Humor Parenting

An Empty Nest Post That Won’t Make You Cry

An Empty Nest Post That Won't Make You Cry

By Kathy Hooven of The AWEnesty of Autism

If I see one more How To Survive Guide about your kid graduating, leaving the nest, going to college, etc. I’m going to rip my eyes out. Oh, wait, that might be difficult since my eyes are so swollen I won’t be able to find them.

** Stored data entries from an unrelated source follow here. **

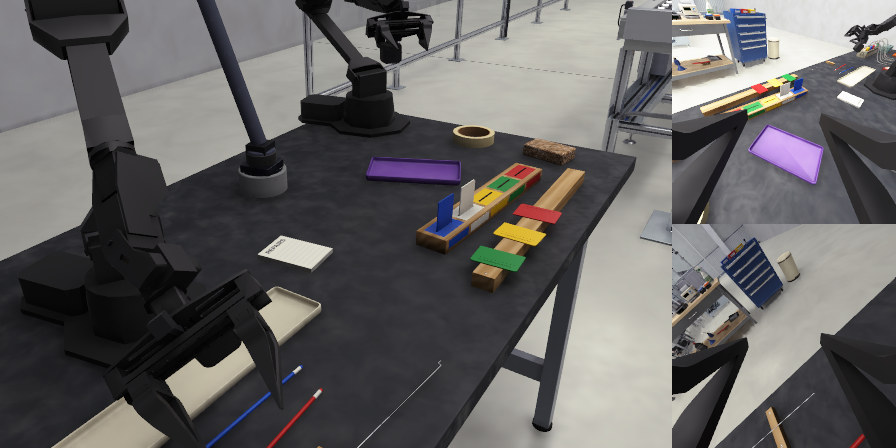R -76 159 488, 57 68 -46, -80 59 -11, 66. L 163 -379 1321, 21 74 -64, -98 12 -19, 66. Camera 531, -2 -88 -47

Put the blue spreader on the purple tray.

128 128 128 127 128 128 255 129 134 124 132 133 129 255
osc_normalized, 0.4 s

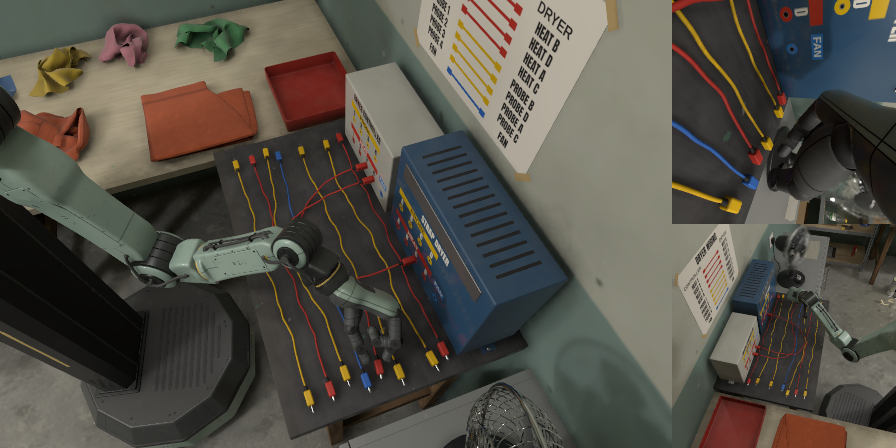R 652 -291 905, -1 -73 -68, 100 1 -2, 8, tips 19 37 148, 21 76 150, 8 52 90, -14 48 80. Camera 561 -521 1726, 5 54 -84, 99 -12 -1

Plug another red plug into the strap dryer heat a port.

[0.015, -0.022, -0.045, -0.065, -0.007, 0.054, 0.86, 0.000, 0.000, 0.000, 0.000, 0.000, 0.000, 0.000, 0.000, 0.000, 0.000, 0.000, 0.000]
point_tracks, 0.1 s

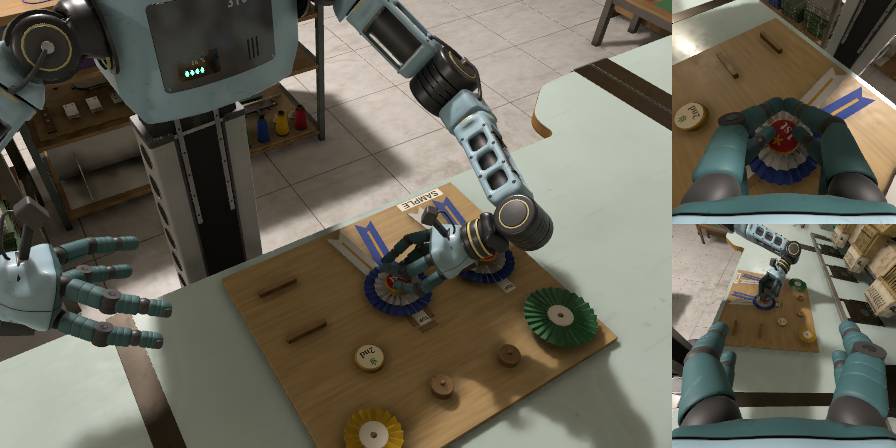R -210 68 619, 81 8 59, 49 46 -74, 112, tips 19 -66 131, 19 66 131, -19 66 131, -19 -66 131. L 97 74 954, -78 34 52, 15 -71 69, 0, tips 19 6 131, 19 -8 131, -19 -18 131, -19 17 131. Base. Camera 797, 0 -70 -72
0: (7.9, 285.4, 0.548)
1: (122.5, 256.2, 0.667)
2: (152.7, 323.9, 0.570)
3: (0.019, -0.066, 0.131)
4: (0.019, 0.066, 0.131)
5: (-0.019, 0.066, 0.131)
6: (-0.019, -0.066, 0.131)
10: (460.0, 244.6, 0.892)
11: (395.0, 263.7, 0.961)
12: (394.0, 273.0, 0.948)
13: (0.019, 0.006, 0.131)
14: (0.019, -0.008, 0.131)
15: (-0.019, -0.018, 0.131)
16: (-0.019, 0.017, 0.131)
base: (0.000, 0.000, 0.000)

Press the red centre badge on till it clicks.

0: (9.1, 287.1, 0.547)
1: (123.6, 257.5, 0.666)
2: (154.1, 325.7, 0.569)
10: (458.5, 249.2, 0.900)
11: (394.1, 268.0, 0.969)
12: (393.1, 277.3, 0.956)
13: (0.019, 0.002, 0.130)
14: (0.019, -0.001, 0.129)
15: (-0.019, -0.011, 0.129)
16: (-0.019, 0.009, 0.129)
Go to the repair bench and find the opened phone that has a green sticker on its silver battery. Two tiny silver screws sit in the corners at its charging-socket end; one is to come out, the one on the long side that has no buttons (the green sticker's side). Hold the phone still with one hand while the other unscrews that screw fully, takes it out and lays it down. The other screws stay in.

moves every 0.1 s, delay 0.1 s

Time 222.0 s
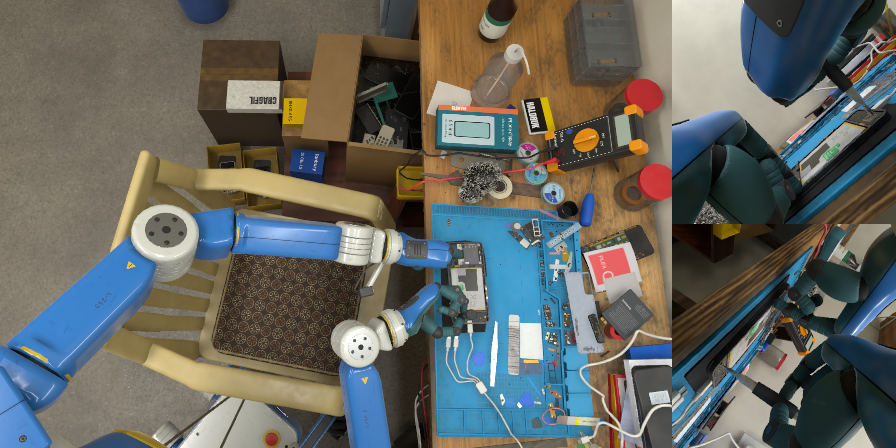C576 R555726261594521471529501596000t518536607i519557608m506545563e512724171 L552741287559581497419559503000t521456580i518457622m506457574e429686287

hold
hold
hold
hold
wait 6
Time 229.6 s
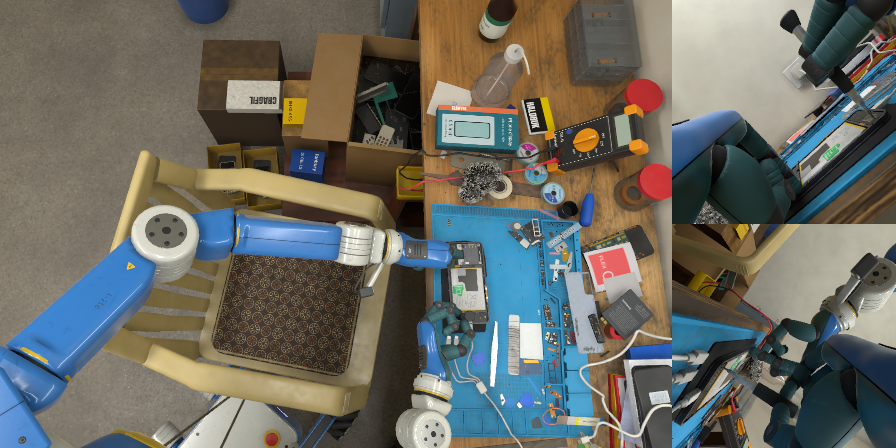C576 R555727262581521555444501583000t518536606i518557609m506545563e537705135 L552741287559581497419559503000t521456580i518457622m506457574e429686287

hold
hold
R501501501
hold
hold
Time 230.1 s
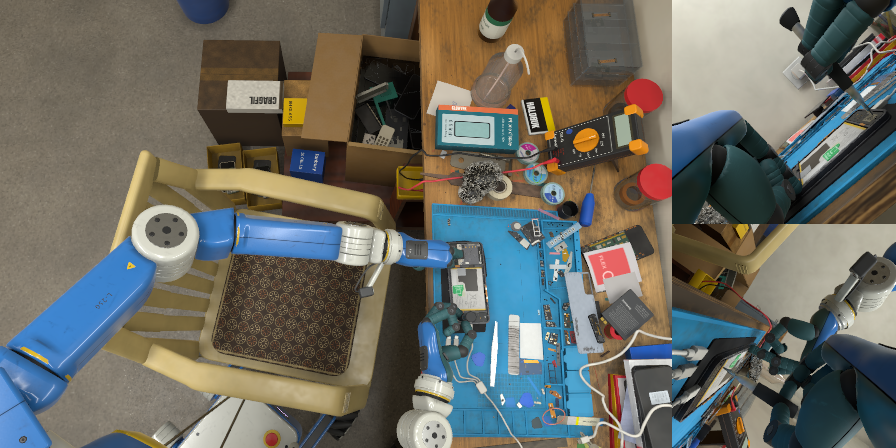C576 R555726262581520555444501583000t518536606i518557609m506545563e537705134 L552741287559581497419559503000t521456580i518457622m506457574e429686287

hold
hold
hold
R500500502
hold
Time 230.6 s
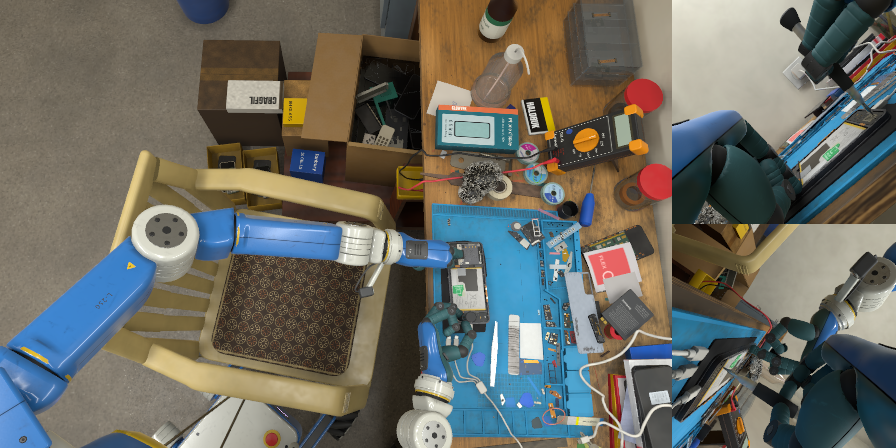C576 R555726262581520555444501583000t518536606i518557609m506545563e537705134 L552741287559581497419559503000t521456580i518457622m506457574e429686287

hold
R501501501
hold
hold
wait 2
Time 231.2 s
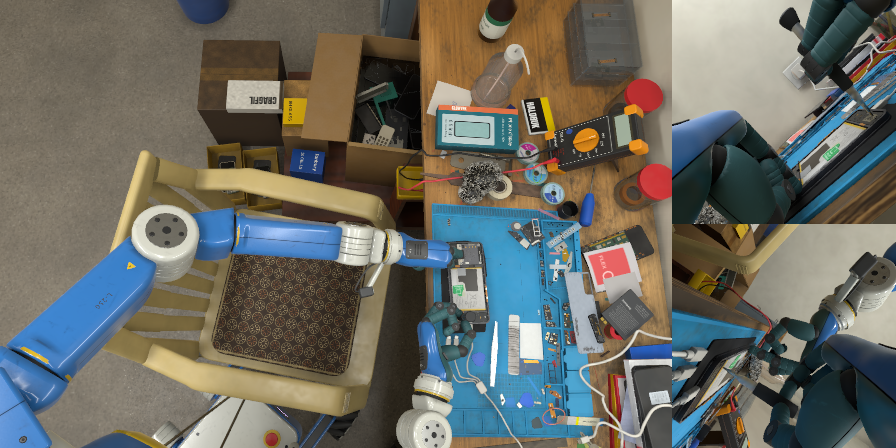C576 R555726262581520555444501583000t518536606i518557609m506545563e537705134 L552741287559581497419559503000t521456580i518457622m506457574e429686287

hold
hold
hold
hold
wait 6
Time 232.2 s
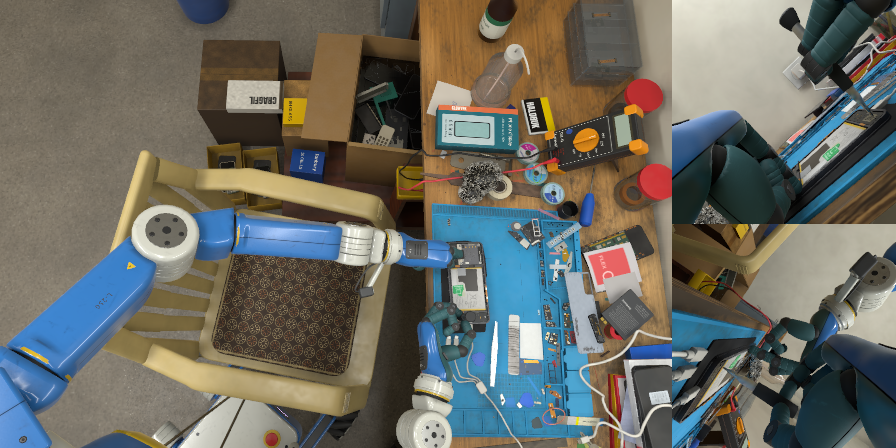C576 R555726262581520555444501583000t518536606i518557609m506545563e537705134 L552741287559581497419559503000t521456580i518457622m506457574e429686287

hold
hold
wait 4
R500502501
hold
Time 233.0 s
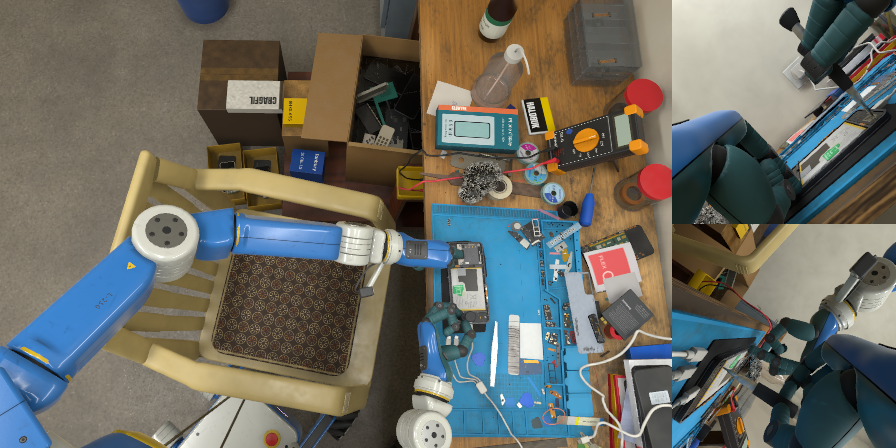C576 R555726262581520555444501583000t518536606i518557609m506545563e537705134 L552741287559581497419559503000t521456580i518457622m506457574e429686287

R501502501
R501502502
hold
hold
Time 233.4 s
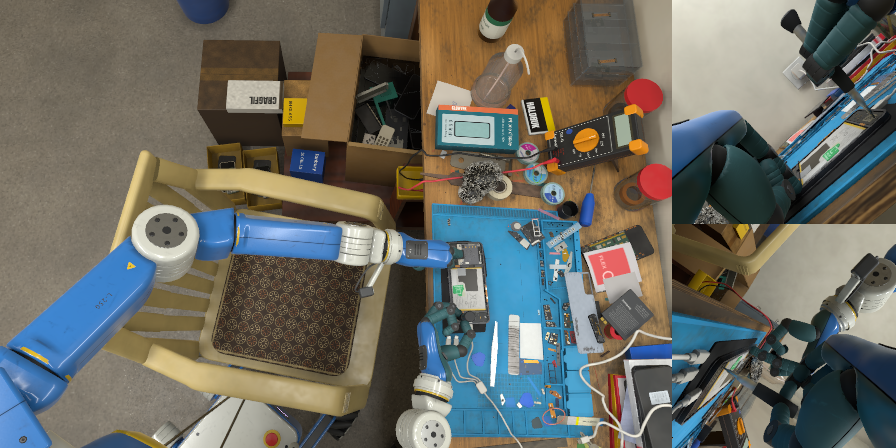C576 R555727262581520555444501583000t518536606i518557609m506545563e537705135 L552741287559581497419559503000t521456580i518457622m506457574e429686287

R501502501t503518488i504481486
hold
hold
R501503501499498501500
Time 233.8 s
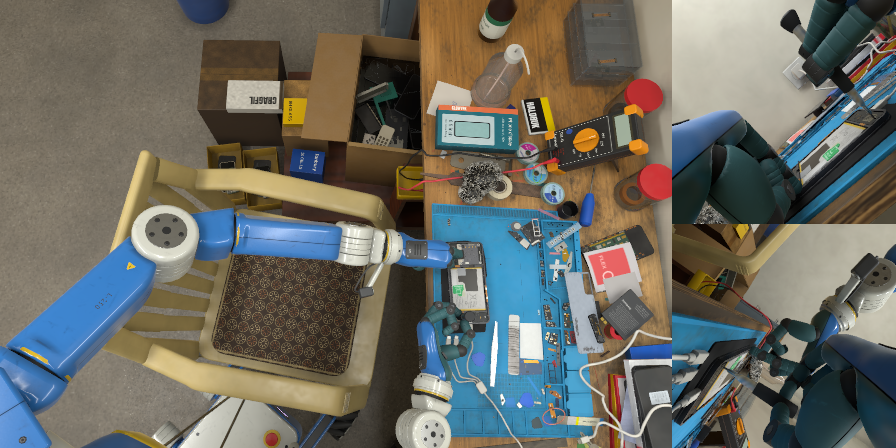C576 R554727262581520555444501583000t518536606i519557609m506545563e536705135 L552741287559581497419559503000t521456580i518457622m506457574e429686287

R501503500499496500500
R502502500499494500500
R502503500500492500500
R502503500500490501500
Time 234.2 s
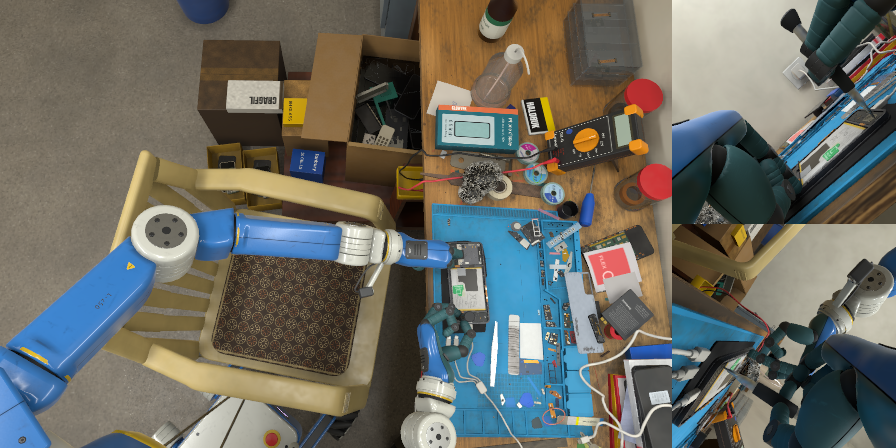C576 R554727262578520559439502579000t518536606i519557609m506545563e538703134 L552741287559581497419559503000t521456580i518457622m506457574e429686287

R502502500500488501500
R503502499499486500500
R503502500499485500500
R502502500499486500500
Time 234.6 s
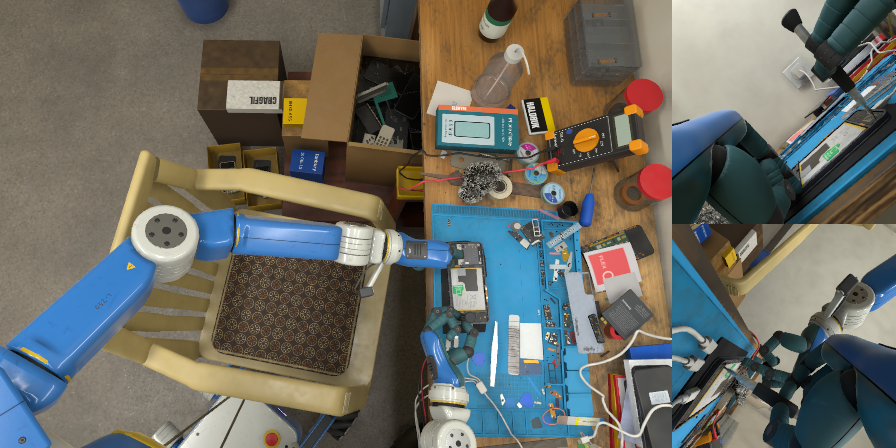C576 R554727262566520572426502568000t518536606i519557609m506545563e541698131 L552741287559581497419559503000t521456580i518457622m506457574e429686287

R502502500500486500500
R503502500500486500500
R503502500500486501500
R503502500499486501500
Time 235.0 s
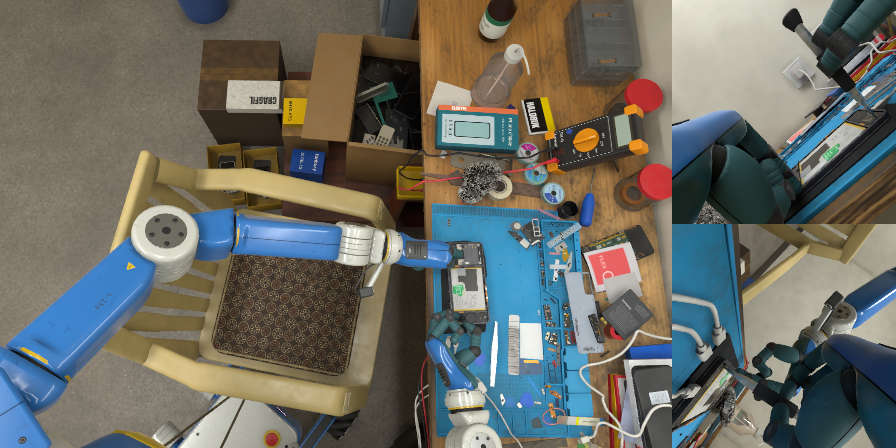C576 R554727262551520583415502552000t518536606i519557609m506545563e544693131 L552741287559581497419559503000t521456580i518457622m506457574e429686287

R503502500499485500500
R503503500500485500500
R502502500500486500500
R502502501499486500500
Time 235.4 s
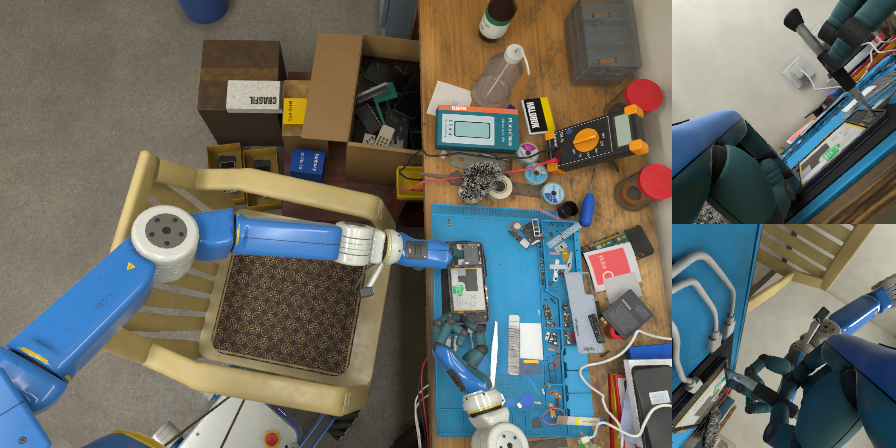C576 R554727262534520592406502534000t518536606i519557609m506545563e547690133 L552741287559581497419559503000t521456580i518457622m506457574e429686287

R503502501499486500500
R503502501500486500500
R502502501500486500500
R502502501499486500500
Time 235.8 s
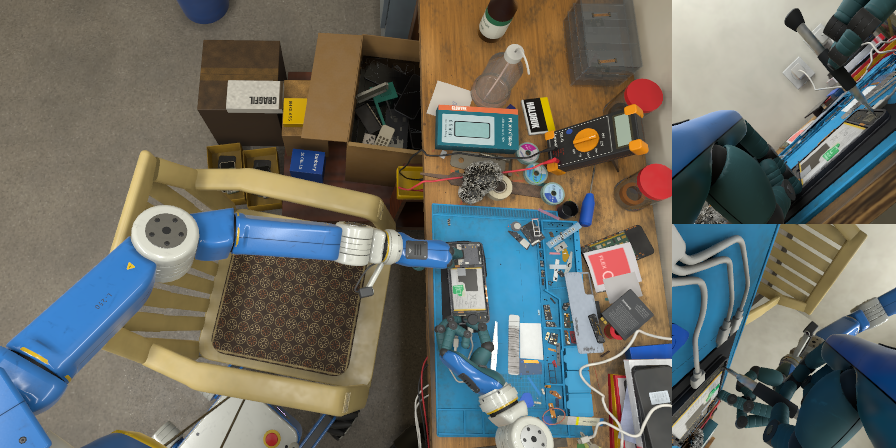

Yeah, with all this sad, sappy shit I see every time I open a social media site, I wind up walking away looking like Rocky Balboa’s stunt double.

I have admittedly become one of those rubber-neckers passing by a car crash. “Oh, wait, there is another horrifically sad article on kids leaving the nest; let me look at it even though I don’t want to see it. Yep, should have looked away. Oh, but wait, this site has taken me to another equally devastatingly sad story about how this mom survived, so I better read it so I can feel even sadder.”

Shit. For the love of God, look away. Just look away!

Don’t get me wrong. I love my son. We have a bond that is unique and fabulous and I will spend the entire month of August in between our trips to Target and Bed Bath & Beyond curled up in the fetal position highly medicated, but I can’t spend the next two months looking like Apollo Creed. It’s summer for fuck’s sake. There are margaritas to drink and beaches to sit on.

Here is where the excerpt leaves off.